Today is the debut of "Mission Impossible: Dead Reckoning", which certain people who detest the latest iteration of Indy are positively gloating about.  They have a point; MI is a consistently successful franchise, a reliable tentpole summer blockbuster.  Now that it's on release, one suspects the box office for Indy V will immediately dry up.

     FYI, the total global take for Indy V now stands at $240 million, evenly split between domestic South Canadian audiences as the rest of the world.  Art!

A serious possibility

     I know what you're thinking: "WOW!  $240 million - that's a lot of money!"

     Not for a film that needs to make three times that amount in order to merely break even.  Well, I know one person who's laughing.  Art!
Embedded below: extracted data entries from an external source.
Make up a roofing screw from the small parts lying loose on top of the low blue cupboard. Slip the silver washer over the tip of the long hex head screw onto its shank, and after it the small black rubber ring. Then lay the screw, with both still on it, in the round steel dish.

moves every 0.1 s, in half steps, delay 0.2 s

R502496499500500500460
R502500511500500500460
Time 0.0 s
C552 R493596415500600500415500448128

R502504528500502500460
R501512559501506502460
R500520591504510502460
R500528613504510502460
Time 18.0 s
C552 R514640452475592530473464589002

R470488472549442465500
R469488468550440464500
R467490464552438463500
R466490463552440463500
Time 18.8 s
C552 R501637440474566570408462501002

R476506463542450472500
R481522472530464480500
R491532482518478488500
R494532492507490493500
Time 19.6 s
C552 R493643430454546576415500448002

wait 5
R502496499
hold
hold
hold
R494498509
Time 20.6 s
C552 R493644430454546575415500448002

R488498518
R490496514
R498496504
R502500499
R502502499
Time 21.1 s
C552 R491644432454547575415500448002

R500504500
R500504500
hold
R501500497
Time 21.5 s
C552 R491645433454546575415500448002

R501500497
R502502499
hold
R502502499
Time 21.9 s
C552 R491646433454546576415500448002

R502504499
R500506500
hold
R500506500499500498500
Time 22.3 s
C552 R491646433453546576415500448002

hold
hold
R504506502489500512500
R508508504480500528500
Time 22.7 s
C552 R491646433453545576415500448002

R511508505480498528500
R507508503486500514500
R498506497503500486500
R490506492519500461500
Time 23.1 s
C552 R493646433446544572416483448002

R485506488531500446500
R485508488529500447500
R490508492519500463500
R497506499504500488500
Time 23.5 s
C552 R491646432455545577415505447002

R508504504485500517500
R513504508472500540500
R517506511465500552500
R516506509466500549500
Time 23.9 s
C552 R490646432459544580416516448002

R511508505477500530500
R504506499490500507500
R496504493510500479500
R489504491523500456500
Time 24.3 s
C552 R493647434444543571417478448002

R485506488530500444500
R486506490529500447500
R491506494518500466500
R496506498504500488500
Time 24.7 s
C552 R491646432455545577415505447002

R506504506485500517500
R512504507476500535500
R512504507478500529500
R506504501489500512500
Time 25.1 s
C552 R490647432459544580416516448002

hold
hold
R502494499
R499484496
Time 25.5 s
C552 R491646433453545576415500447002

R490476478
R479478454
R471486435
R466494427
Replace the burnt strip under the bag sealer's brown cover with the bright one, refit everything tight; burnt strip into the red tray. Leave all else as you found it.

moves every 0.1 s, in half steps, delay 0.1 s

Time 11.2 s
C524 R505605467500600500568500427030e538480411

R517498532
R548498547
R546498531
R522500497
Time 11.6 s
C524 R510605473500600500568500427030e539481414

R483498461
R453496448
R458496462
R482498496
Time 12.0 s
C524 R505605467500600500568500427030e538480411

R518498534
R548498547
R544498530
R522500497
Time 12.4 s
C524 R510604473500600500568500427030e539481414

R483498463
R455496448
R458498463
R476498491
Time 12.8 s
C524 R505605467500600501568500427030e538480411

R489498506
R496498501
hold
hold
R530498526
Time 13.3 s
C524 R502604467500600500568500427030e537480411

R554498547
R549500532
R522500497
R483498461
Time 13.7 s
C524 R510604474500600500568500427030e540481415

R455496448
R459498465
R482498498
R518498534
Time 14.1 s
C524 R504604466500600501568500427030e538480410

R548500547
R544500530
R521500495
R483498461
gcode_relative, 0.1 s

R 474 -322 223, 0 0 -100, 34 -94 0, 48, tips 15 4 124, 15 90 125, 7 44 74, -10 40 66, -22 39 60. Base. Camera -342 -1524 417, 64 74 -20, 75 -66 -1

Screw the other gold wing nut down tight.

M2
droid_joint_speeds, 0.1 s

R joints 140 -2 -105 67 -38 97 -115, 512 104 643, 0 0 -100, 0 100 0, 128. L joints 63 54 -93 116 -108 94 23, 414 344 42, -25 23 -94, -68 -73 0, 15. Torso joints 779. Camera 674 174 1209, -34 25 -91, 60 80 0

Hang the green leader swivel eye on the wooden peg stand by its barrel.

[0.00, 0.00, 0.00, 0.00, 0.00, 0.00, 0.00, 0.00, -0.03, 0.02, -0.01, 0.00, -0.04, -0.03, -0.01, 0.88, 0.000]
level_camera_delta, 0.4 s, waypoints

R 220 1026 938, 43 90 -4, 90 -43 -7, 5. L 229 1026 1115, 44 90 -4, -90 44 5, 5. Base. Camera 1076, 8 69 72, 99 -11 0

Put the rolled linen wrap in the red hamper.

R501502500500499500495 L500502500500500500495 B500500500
     I've been getting my box office money figures from "Box Office Mojo" and their totals are usually a couple of days behind, so we'll not get to see Tom's take until later this week.


Finally -

I had a couple of sly items here on the blog recently about some of the lesser satellites that circulate around Citizen Trump and how they'd experienced classic hubris that the ancient Greeks would wisely nod at and say "Yep, well deserved."

     In terms of deserts, one particular Ruffian got a far harsher meting out than either Steve Bannon or Rudy Rudy Rudy.  Art!



     This particular excrescence commanded one of the Black Sea flotilla's missile submarines, used to exclusively bombard civilian Ukrainian targets with Kalibr cruise missiles.  Until today, when he was shot dead whilst out on a jog.  O dear.  How sad.  

    Anyway, time for those veggieburgers!